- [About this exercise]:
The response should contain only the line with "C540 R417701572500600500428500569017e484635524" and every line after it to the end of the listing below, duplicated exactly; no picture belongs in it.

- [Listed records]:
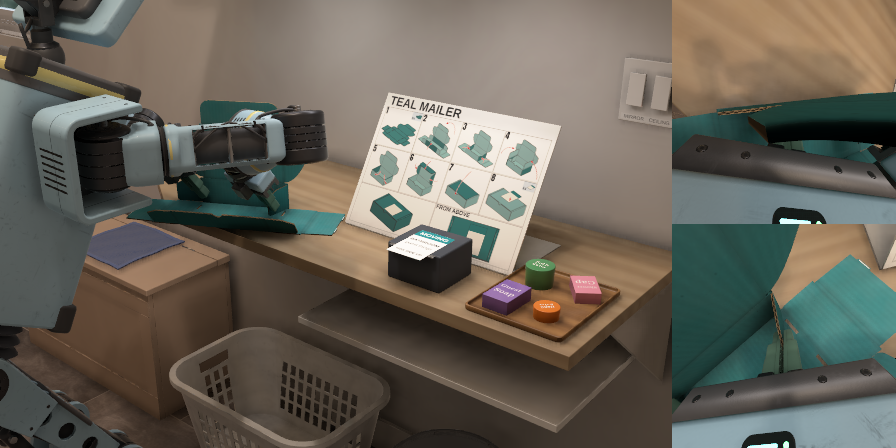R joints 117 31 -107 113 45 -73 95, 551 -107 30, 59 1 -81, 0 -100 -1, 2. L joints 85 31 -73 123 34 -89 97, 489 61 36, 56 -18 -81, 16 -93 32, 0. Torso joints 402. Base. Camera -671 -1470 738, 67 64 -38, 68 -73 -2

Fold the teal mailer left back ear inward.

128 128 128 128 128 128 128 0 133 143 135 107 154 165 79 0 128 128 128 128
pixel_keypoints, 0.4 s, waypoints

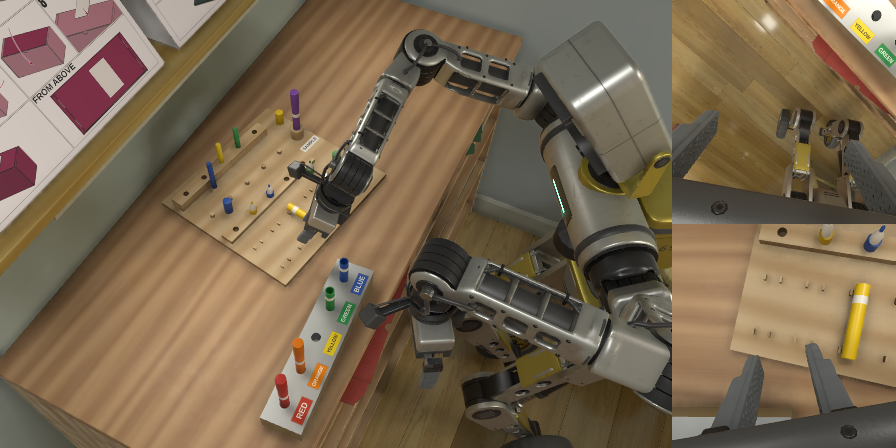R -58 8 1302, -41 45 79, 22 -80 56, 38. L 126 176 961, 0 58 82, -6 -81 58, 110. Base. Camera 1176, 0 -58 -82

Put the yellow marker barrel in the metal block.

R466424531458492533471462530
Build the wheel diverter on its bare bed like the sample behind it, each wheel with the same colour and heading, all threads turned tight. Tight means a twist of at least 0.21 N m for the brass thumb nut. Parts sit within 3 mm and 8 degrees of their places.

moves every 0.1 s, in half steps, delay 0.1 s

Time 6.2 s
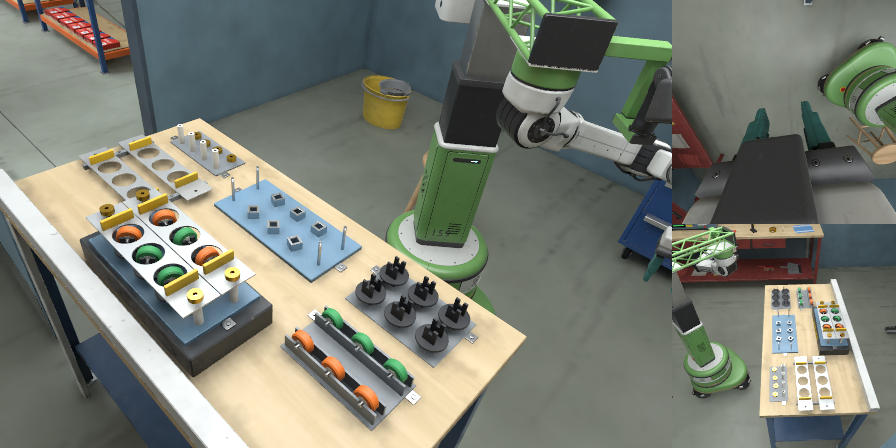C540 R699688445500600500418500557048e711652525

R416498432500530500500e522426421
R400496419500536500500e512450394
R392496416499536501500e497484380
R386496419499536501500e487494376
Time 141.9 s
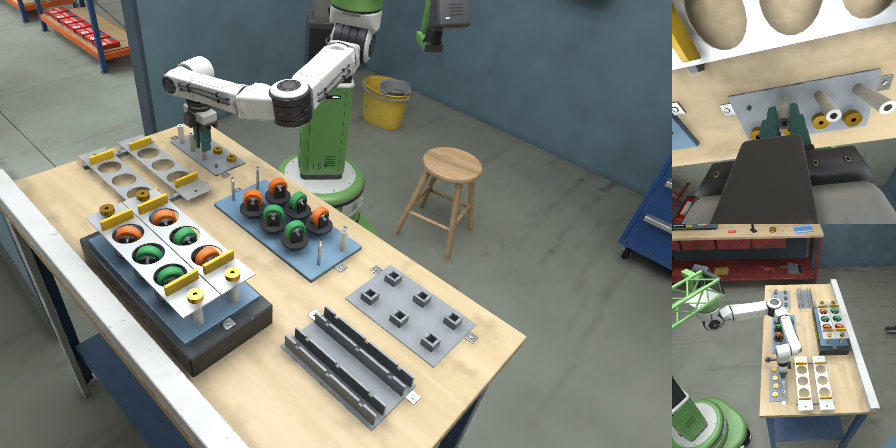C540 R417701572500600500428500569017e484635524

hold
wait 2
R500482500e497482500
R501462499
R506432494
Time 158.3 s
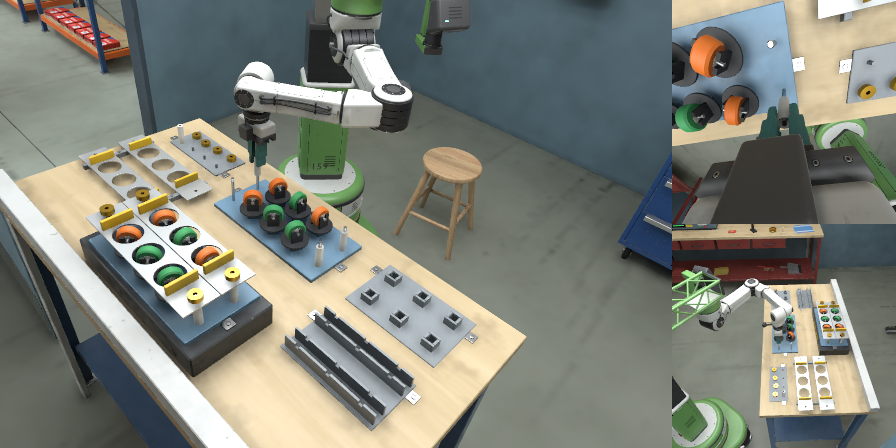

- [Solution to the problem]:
C540 R417701572500600500428500569017e484635524

hold
wait 2
R500482500e497482500
R501462499
R506432494
Time 158.3 s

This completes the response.